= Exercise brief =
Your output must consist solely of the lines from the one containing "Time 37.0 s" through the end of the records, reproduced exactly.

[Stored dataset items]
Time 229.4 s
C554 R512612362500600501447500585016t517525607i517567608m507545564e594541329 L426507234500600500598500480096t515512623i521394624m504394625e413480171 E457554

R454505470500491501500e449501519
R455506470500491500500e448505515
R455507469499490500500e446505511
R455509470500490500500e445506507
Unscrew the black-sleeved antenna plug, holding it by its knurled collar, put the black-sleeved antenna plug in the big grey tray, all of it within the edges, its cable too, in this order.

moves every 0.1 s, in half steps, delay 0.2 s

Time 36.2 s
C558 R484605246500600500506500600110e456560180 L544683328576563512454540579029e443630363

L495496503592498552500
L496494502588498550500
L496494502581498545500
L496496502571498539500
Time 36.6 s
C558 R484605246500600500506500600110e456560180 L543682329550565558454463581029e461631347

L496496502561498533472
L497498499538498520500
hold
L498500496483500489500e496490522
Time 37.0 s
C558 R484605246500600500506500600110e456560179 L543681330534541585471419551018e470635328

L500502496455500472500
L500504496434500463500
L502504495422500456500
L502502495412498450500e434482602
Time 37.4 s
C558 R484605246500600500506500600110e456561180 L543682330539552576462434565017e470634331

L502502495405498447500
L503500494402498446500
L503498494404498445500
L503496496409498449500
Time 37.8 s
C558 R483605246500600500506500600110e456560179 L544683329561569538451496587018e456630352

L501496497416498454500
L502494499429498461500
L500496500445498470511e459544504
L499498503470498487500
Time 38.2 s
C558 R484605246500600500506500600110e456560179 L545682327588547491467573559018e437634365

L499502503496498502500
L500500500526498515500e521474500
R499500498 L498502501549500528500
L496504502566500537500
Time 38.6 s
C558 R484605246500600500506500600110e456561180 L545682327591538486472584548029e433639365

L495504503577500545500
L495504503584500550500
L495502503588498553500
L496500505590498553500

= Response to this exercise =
Time 37.0 s
C558 R484605246500600500506500600110e456560179 L543681330534541585471419551018e470635328

L500502496455500472500
L500504496434500463500
L502504495422500456500
L502502495412498450500e434482602
Time 37.4 s
C558 R484605246500600500506500600110e456561180 L543682330539552576462434565017e470634331

L502502495405498447500
L503500494402498446500
L503498494404498445500
L503496496409498449500
Time 37.8 s
C558 R483605246500600500506500600110e456560179 L544683329561569538451496587018e456630352

L501496497416498454500
L502494499429498461500
L500496500445498470511e459544504
L499498503470498487500
Time 38.2 s
C558 R484605246500600500506500600110e456560179 L545682327588547491467573559018e437634365

L499502503496498502500
L500500500526498515500e521474500
R499500498 L498502501549500528500
L496504502566500537500
Time 38.6 s
C558 R484605246500600500506500600110e456561180 L545682327591538486472584548029e433639365

L495504503577500545500
L495504503584500550500
L495502503588498553500
L496500505590498553500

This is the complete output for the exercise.